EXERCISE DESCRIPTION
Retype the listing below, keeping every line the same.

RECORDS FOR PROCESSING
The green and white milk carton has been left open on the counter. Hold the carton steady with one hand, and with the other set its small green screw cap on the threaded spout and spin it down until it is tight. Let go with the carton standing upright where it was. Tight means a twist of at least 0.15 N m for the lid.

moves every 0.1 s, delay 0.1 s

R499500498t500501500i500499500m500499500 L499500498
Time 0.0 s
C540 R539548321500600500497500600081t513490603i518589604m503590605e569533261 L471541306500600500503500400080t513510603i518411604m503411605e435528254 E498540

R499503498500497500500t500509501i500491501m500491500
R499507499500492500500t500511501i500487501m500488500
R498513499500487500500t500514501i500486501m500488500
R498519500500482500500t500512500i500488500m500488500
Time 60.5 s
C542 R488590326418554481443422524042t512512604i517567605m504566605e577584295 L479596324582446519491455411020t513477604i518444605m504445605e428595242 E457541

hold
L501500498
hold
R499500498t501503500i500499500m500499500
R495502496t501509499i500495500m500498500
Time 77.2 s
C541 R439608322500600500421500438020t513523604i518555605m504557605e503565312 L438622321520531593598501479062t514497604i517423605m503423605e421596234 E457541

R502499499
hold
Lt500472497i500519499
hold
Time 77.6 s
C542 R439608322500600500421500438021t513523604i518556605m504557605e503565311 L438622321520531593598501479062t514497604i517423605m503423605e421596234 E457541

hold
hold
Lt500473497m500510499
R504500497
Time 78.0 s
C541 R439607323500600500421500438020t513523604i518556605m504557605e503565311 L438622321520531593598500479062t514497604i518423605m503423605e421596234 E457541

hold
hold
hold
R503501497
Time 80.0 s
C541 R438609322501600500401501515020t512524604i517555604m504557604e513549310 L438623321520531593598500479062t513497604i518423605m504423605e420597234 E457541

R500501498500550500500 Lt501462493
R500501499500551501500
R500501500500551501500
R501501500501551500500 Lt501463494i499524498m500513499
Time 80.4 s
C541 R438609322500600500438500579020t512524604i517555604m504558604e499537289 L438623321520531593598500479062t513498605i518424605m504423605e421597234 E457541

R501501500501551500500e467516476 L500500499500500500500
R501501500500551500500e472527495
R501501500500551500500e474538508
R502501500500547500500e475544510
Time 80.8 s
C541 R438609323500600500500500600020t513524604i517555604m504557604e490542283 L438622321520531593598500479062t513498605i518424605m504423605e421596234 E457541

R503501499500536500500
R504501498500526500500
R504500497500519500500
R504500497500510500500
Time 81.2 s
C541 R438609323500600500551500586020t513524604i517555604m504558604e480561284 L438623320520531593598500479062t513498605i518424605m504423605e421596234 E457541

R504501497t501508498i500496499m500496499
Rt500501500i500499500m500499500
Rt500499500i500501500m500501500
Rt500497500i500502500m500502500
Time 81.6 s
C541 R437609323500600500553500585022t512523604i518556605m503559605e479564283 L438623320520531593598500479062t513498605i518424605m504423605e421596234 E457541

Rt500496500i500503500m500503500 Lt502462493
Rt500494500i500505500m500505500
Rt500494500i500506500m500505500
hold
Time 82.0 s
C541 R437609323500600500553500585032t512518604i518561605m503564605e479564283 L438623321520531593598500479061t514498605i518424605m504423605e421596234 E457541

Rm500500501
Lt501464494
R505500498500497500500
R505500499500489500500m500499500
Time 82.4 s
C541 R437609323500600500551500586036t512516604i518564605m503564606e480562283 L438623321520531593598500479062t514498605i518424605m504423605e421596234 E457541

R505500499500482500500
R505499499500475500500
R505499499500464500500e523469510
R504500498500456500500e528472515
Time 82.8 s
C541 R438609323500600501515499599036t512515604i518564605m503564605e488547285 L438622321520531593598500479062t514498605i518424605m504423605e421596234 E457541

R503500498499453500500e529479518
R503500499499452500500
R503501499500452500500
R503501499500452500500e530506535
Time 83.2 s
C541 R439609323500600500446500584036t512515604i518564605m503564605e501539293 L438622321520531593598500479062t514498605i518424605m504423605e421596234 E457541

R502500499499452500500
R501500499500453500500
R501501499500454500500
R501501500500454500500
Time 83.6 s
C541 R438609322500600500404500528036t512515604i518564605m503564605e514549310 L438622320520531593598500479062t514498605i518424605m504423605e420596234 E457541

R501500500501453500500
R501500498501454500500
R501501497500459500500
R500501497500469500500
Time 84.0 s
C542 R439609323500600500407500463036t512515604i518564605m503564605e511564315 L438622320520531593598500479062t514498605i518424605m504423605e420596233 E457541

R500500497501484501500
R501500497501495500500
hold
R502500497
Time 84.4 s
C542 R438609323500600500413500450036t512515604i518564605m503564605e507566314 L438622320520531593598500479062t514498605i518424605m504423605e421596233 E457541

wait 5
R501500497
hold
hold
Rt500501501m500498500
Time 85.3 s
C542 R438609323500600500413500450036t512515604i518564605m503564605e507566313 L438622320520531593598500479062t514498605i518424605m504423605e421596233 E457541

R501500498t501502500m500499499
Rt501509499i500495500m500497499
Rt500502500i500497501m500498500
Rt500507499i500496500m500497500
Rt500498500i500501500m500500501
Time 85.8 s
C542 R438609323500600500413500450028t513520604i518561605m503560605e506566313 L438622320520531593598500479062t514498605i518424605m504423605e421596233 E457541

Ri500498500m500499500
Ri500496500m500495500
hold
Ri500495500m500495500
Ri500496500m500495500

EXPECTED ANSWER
The green and white milk carton has been left open on the counter. Hold the carton steady with one hand, and with the other set its small green screw cap on the threaded spout and spin it down until it is tight. Let go with the carton standing upright where it was. Tight means a twist of at least 0.15 N m for the lid.

moves every 0.1 s, delay 0.1 s

R499500498t500501500i500499500m500499500 L499500498
Time 0.0 s
C540 R539548321500600500497500600081t513490603i518589604m503590605e569533261 L471541306500600500503500400080t513510603i518411604m503411605e435528254 E498540

R499503498500497500500t500509501i500491501m500491500
R499507499500492500500t500511501i500487501m500488500
R498513499500487500500t500514501i500486501m500488500
R498519500500482500500t500512500i500488500m500488500
Time 60.5 s
C542 R488590326418554481443422524042t512512604i517567605m504566605e577584295 L479596324582446519491455411020t513477604i518444605m504445605e428595242 E457541

hold
L501500498
hold
R499500498t501503500i500499500m500499500
R495502496t501509499i500495500m500498500
Time 77.2 s
C541 R439608322500600500421500438020t513523604i518555605m504557605e503565312 L438622321520531593598501479062t514497604i517423605m503423605e421596234 E457541

R502499499
hold
Lt500472497i500519499
hold
Time 77.6 s
C542 R439608322500600500421500438021t513523604i518556605m504557605e503565311 L438622321520531593598501479062t514497604i517423605m503423605e421596234 E457541

hold
hold
Lt500473497m500510499
R504500497
Time 78.0 s
C541 R439607323500600500421500438020t513523604i518556605m504557605e503565311 L438622321520531593598500479062t514497604i518423605m503423605e421596234 E457541

hold
hold
hold
R503501497
Time 80.0 s
C541 R438609322501600500401501515020t512524604i517555604m504557604e513549310 L438623321520531593598500479062t513497604i518423605m504423605e420597234 E457541

R500501498500550500500 Lt501462493
R500501499500551501500
R500501500500551501500
R501501500501551500500 Lt501463494i499524498m500513499
Time 80.4 s
C541 R438609322500600500438500579020t512524604i517555604m504558604e499537289 L438623321520531593598500479062t513498605i518424605m504423605e421597234 E457541

R501501500501551500500e467516476 L500500499500500500500
R501501500500551500500e472527495
R501501500500551500500e474538508
R502501500500547500500e475544510
Time 80.8 s
C541 R438609323500600500500500600020t513524604i517555604m504557604e490542283 L438622321520531593598500479062t513498605i518424605m504423605e421596234 E457541

R503501499500536500500
R504501498500526500500
R504500497500519500500
R504500497500510500500
Time 81.2 s
C541 R438609323500600500551500586020t513524604i517555604m504558604e480561284 L438623320520531593598500479062t513498605i518424605m504423605e421596234 E457541

R504501497t501508498i500496499m500496499
Rt500501500i500499500m500499500
Rt500499500i500501500m500501500
Rt500497500i500502500m500502500
Time 81.6 s
C541 R437609323500600500553500585022t512523604i518556605m503559605e479564283 L438623320520531593598500479062t513498605i518424605m504423605e421596234 E457541

Rt500496500i500503500m500503500 Lt502462493
Rt500494500i500505500m500505500
Rt500494500i500506500m500505500
hold
Time 82.0 s
C541 R437609323500600500553500585032t512518604i518561605m503564605e479564283 L438623321520531593598500479061t514498605i518424605m504423605e421596234 E457541

Rm500500501
Lt501464494
R505500498500497500500
R505500499500489500500m500499500
Time 82.4 s
C541 R437609323500600500551500586036t512516604i518564605m503564606e480562283 L438623321520531593598500479062t514498605i518424605m504423605e421596234 E457541

R505500499500482500500
R505499499500475500500
R505499499500464500500e523469510
R504500498500456500500e528472515
Time 82.8 s
C541 R438609323500600501515499599036t512515604i518564605m503564605e488547285 L438622321520531593598500479062t514498605i518424605m504423605e421596234 E457541

R503500498499453500500e529479518
R503500499499452500500
R503501499500452500500
R503501499500452500500e530506535
Time 83.2 s
C541 R439609323500600500446500584036t512515604i518564605m503564605e501539293 L438622321520531593598500479062t514498605i518424605m504423605e421596234 E457541

R502500499499452500500
R501500499500453500500
R501501499500454500500
R501501500500454500500
Time 83.6 s
C541 R438609322500600500404500528036t512515604i518564605m503564605e514549310 L438622320520531593598500479062t514498605i518424605m504423605e420596234 E457541

R501500500501453500500
R501500498501454500500
R501501497500459500500
R500501497500469500500
Time 84.0 s
C542 R439609323500600500407500463036t512515604i518564605m503564605e511564315 L438622320520531593598500479062t514498605i518424605m504423605e420596233 E457541

R500500497501484501500
R501500497501495500500
hold
R502500497
Time 84.4 s
C542 R438609323500600500413500450036t512515604i518564605m503564605e507566314 L438622320520531593598500479062t514498605i518424605m504423605e421596233 E457541

wait 5
R501500497
hold
hold
Rt500501501m500498500
Time 85.3 s
C542 R438609323500600500413500450036t512515604i518564605m503564605e507566313 L438622320520531593598500479062t514498605i518424605m504423605e421596233 E457541

R501500498t501502500m500499499
Rt501509499i500495500m500497499
Rt500502500i500497501m500498500
Rt500507499i500496500m500497500
Rt500498500i500501500m500500501
Time 85.8 s
C542 R438609323500600500413500450028t513520604i518561605m503560605e506566313 L438622320520531593598500479062t514498605i518424605m504423605e421596233 E457541

Ri500498500m500499500
Ri500496500m500495500
hold
Ri500495500m500495500
Ri500496500m500495500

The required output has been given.